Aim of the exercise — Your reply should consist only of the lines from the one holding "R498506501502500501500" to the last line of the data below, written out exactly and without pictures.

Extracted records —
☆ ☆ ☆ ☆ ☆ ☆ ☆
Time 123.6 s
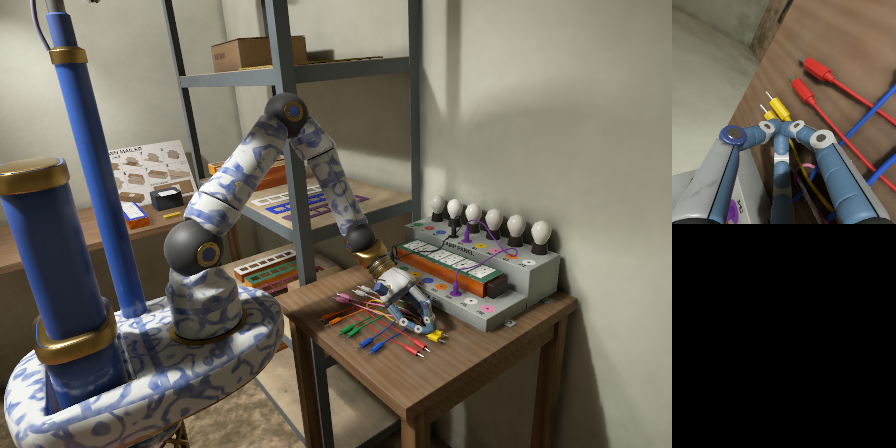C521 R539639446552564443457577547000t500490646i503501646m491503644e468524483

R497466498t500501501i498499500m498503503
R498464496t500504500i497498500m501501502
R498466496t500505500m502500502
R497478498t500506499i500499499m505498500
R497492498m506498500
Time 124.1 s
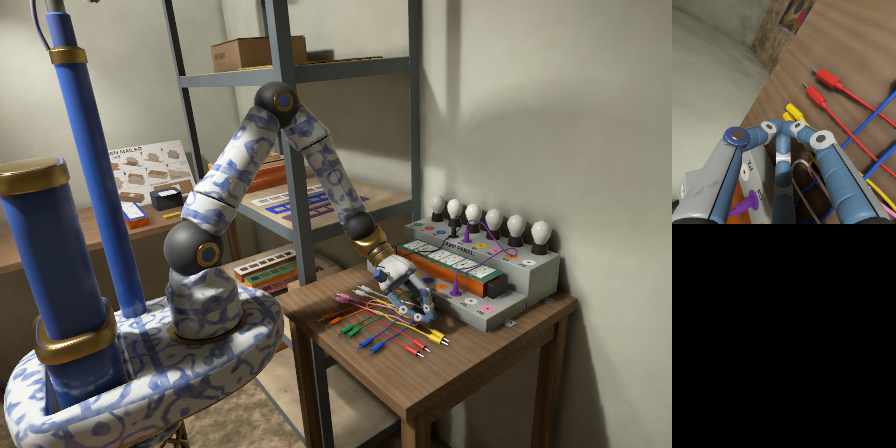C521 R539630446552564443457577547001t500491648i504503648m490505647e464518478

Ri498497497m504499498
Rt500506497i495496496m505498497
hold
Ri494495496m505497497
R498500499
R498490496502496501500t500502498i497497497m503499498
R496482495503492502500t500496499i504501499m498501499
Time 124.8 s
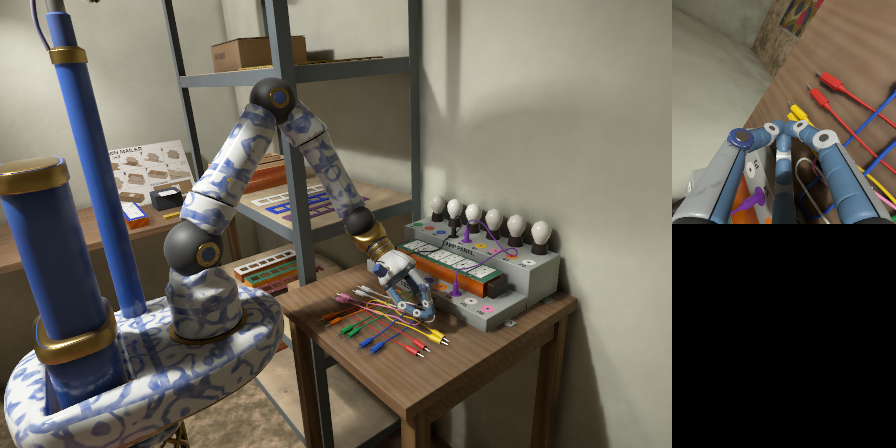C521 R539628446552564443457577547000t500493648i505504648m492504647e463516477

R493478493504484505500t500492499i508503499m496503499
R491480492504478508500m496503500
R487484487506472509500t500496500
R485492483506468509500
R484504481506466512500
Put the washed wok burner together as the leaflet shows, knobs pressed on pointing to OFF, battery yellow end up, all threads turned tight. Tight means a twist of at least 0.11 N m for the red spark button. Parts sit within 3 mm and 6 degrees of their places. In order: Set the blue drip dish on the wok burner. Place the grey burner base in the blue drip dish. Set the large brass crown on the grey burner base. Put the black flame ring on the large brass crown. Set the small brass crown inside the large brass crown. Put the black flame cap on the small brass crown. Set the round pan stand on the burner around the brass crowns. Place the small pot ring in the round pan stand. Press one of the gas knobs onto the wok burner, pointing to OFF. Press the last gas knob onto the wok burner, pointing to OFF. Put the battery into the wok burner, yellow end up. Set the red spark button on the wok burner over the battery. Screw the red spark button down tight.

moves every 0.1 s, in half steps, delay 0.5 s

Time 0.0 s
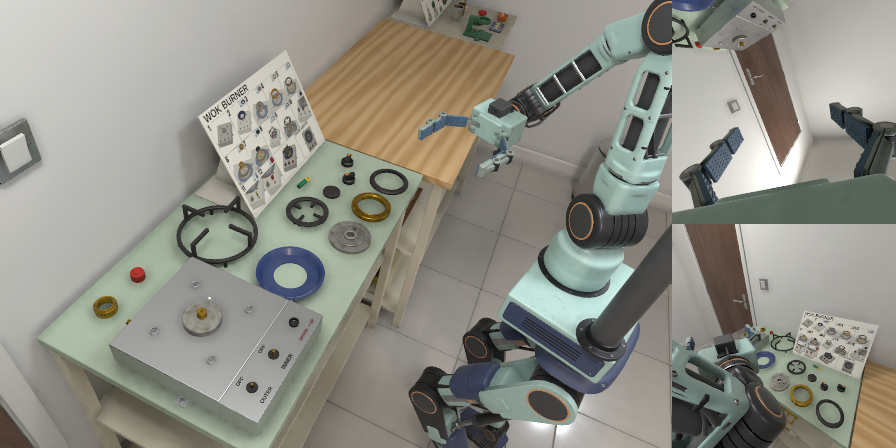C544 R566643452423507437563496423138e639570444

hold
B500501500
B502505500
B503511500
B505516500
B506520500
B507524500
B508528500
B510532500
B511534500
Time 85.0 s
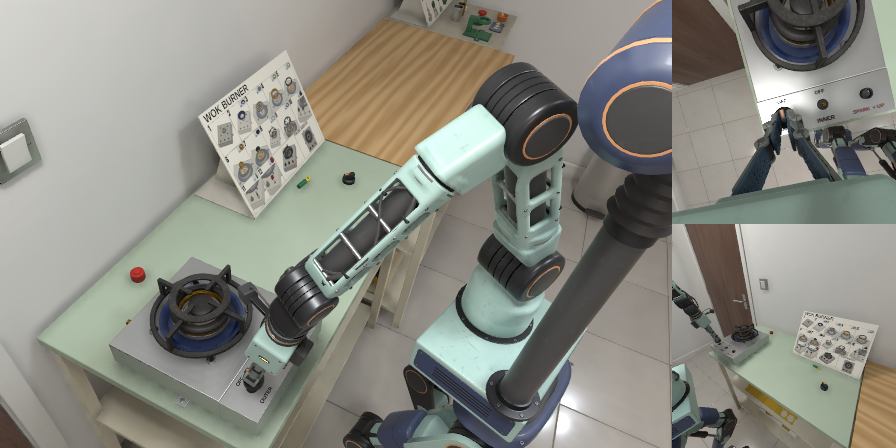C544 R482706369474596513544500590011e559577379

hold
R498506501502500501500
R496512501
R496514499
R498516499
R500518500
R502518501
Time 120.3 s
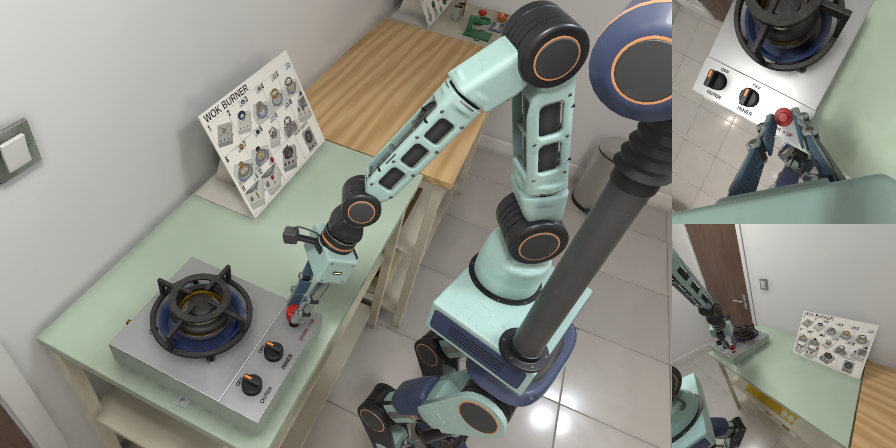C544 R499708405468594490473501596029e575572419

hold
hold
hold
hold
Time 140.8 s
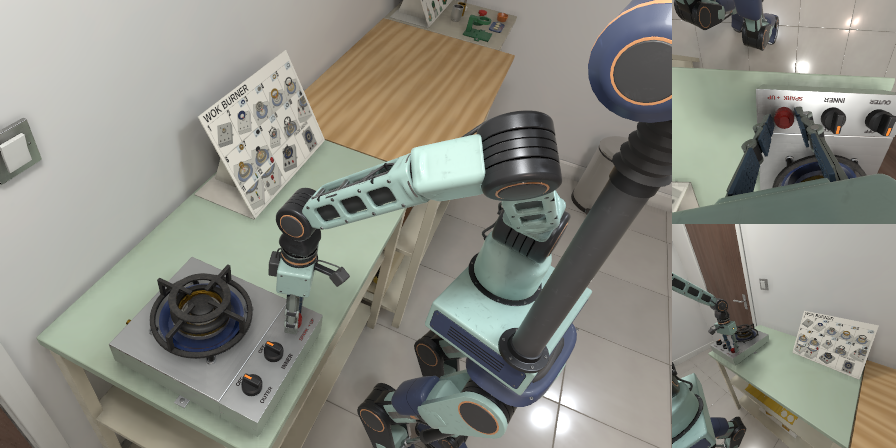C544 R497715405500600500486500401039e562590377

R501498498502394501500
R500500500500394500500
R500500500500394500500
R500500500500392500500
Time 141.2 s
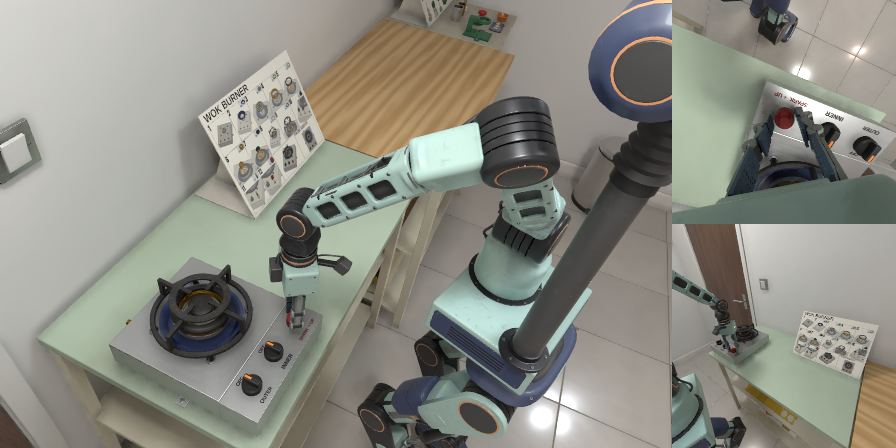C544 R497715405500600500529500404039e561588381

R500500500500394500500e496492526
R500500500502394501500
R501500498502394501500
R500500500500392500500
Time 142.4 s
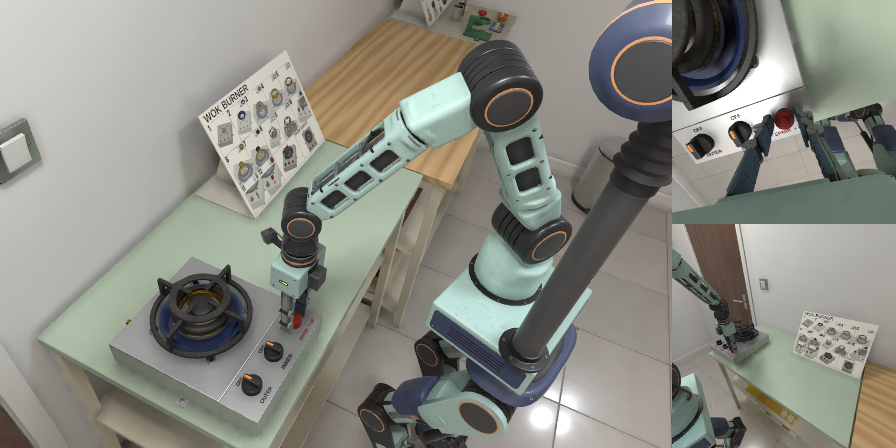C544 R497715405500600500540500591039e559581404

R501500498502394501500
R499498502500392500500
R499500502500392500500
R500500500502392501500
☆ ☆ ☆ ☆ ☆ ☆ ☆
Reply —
R498506501502500501500
R496512501
R496514499
R498516499
R500518500
R502518501
Time 120.3 s
C544 R499708405468594490473501596029e575572419

hold
hold
hold
hold
Time 140.8 s
C544 R497715405500600500486500401039e562590377

R501498498502394501500
R500500500500394500500
R500500500500394500500
R500500500500392500500
Time 141.2 s
C544 R497715405500600500529500404039e561588381

R500500500500394500500e496492526
R500500500502394501500
R501500498502394501500
R500500500500392500500
Time 142.4 s
C544 R497715405500600500540500591039e559581404

R501500498502394501500
R499498502500392500500
R499500502500392500500
R500500500502392501500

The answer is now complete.